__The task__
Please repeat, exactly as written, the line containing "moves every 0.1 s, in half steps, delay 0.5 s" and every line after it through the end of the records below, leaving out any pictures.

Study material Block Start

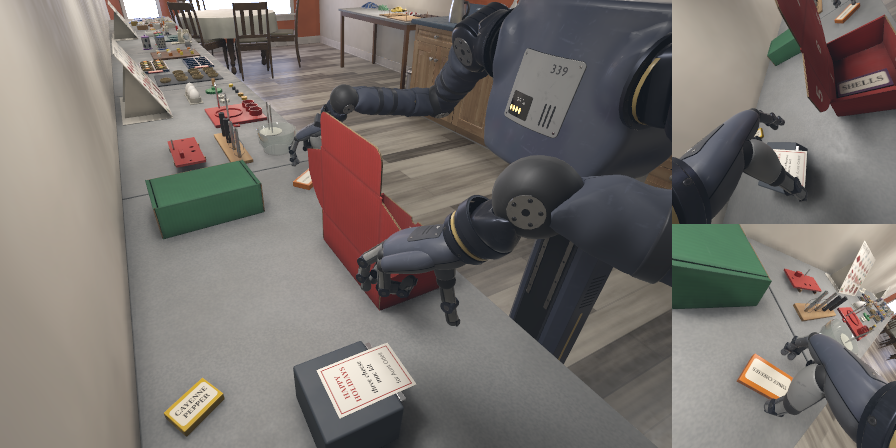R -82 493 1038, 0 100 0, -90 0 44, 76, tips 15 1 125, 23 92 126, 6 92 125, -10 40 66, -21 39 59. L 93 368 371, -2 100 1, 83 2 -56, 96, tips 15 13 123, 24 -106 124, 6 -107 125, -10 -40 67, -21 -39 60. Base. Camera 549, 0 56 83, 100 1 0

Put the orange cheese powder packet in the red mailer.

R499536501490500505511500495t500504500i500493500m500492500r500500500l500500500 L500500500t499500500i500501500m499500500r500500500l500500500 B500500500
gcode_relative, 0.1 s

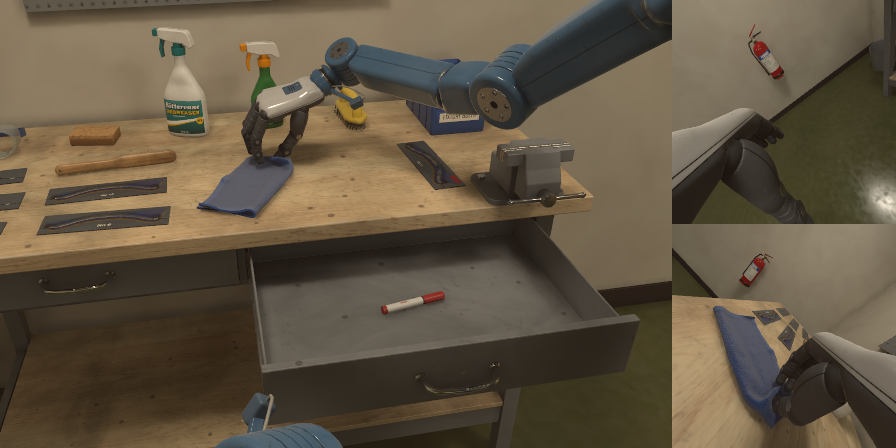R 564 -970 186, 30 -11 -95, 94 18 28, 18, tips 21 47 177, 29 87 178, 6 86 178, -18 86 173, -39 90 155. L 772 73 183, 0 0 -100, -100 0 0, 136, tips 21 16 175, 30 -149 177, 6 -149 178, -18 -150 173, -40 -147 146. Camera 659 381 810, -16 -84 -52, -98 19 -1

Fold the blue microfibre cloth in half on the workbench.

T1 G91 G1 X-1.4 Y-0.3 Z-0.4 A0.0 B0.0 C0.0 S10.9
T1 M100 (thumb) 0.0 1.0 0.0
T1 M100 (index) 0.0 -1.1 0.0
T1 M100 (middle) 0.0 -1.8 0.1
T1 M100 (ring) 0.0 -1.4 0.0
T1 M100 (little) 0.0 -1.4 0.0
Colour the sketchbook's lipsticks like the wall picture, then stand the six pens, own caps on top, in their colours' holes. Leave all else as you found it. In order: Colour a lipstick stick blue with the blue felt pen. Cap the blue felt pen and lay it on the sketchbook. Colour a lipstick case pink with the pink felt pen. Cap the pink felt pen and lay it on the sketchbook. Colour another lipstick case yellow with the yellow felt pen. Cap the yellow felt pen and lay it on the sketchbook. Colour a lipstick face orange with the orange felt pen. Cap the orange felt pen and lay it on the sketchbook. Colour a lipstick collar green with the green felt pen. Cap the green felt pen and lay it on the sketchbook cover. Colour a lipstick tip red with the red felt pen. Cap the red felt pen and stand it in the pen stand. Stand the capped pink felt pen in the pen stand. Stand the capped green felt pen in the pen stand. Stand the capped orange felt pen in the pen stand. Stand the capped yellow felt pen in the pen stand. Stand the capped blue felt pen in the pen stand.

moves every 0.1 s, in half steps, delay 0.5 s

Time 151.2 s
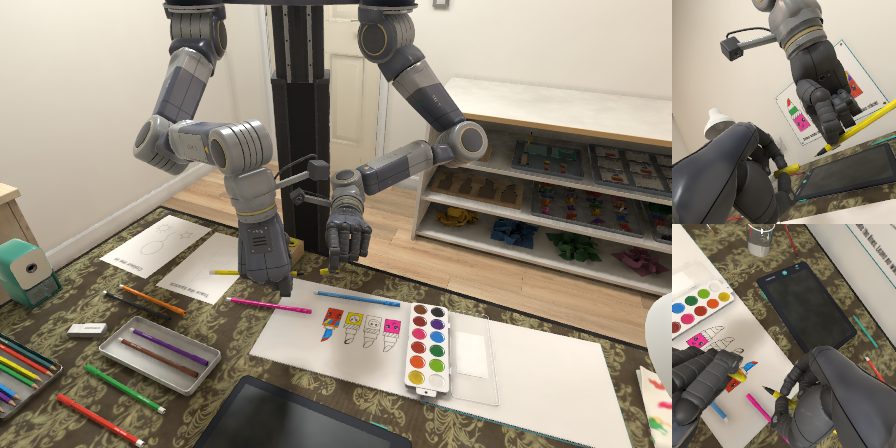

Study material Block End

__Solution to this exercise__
moves every 0.1 s, in half steps, delay 0.5 s

Time 151.2 s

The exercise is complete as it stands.